Similarly, we can set non-blocking mode for connected sockets: after Redis calls recv(), if no data ever arrives on the connected socket, the Redis thread can also return to process other operations. We also need mechanisms to continue listening for the connected socket and notify Redis when data arrives.
This ensures that the Redis thread does not wait at a choke point, as in the basic IO model, nor does it cause Redis to fail to process connection requests or data that actually arrive.
High performance I/O model based on multiplexing
The IO multiplexing mechanism refers to the process of multiple I/O streams by a single thread, and is commonly known as the SELECT /epoll mechanism. In simple terms, this mechanism allows multiple listening sockets and connected sockets to exist simultaneously in the kernel, in the case that Redis only runs on a single thread. The kernel always listens for connection requests or data requests on these sockets. As soon as a request arrives, it is handed over to the Redis thread for processing, which implements the effect of one Redis thread processing multiple IO streams.
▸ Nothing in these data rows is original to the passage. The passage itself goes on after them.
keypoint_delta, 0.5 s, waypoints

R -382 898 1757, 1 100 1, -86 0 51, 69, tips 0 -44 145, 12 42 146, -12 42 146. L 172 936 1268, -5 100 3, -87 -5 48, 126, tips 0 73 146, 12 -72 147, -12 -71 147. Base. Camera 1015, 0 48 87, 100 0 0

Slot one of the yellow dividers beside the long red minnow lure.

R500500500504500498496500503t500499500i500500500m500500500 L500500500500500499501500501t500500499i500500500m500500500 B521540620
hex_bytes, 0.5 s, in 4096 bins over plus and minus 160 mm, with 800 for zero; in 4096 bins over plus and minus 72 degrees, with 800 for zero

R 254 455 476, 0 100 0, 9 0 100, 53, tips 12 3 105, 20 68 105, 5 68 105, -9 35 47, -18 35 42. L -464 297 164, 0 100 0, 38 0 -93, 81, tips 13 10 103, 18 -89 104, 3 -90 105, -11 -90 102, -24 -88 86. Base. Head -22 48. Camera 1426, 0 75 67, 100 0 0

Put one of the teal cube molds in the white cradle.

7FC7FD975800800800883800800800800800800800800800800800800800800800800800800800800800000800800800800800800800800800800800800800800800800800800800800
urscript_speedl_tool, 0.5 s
The following figure shows the Redis IO model based on multiplexing. The multiple FDS in the figure are just the same as the multiple sockets. The Redis network framework calls the epoll mechanism to have the kernel listen for these sockets. At this point, the Redis thread does not block on a particular listener or connected socket, that is, on a particular client request processing. Because of this, Redis can connect to multiple clients at the same time and process requests, increasing concurrency.
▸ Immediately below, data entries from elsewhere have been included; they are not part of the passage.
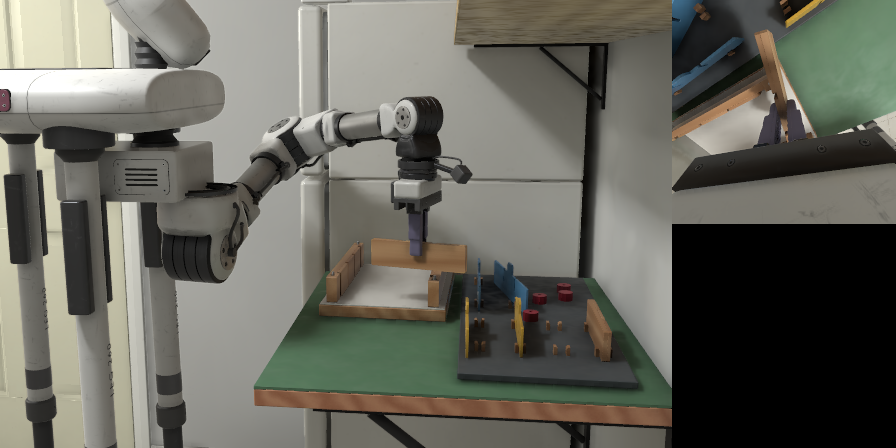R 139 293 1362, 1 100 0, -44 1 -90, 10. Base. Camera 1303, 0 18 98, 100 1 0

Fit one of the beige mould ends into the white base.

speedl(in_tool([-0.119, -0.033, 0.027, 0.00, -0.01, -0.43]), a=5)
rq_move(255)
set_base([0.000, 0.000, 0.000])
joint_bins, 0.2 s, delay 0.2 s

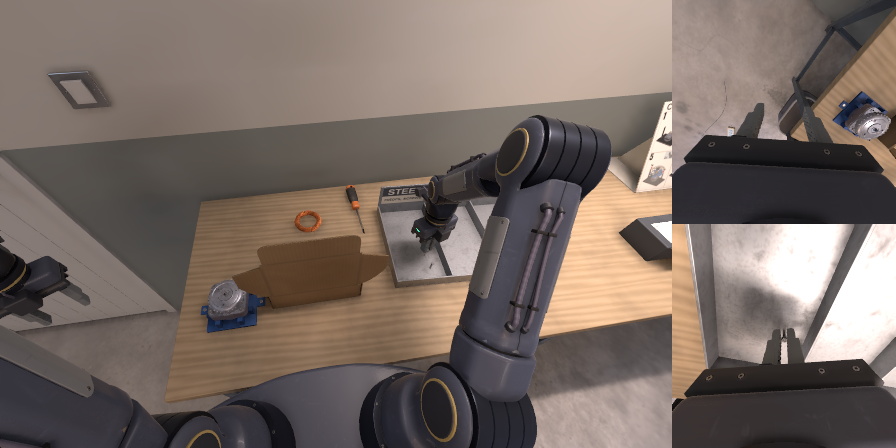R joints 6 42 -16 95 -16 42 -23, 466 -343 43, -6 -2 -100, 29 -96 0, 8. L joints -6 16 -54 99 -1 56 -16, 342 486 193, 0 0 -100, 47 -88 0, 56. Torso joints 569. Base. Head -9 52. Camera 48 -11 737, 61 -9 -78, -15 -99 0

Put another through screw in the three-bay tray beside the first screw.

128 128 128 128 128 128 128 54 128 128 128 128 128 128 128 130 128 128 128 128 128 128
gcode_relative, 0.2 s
In order to notify the Redis thread when a request arrives, SELECT /epoll provides an event-based callback mechanism that calls the corresponding handler for different events.
So how does the callback mechanism work? In fact, select/epoll triggers an event whenever it detects that a request has arrived on the FD.
These events are put into an event queue, which is continuously processed by a single Redis thread. This way, Redis doesn’t have to keep polling to see if a request actually happened, which can avoid wasting CPU resources. At the same time, Redis invokes the corresponding handler function when processing the event in the event queue, which implements event-based callback. Because Redis is always processing event queues, it can respond to client requests in a timely manner, improving Redis response performance.
For your convenience, LET me explain the connection request and read data request as examples.
These two requests correspond to Accept and Read events, respectively, for which Redis registers Accept and GET callbacks. When the Linux kernel listens for a connection request or Read request, the Accept and Read events are triggered, and the kernel calls back the corresponding Accept and GET functions of Redis for processing.
It’s like a patient going to the hospital. Each patient (equivalent to a request) needs to be triaged, temperature checked, registered, etc., before the doctor can actually diagnose them. If all this work is done by doctors, doctors will be less efficient. As a result, hospitals have set up a triage desk that handles the pre-diagnosis work all the time (similar to the Linux kernel listening for requests) and then passes it on to the doctor for actual diagnosis. In this way, even a single doctor (equivalent to a single Redis thread) can improve efficiency.
However, it is important to note that the multiplexing mechanism applies even if different operating systems are deployed in your application scenario. Because there are many different implementations of this mechanism, including Select and Epoll implementations based on Linux, KQueue implementations based on FreeBSD, and Evport implementations based on Solaris, you can choose the appropriate multiplexing implementation based on the actual operating system running Redis.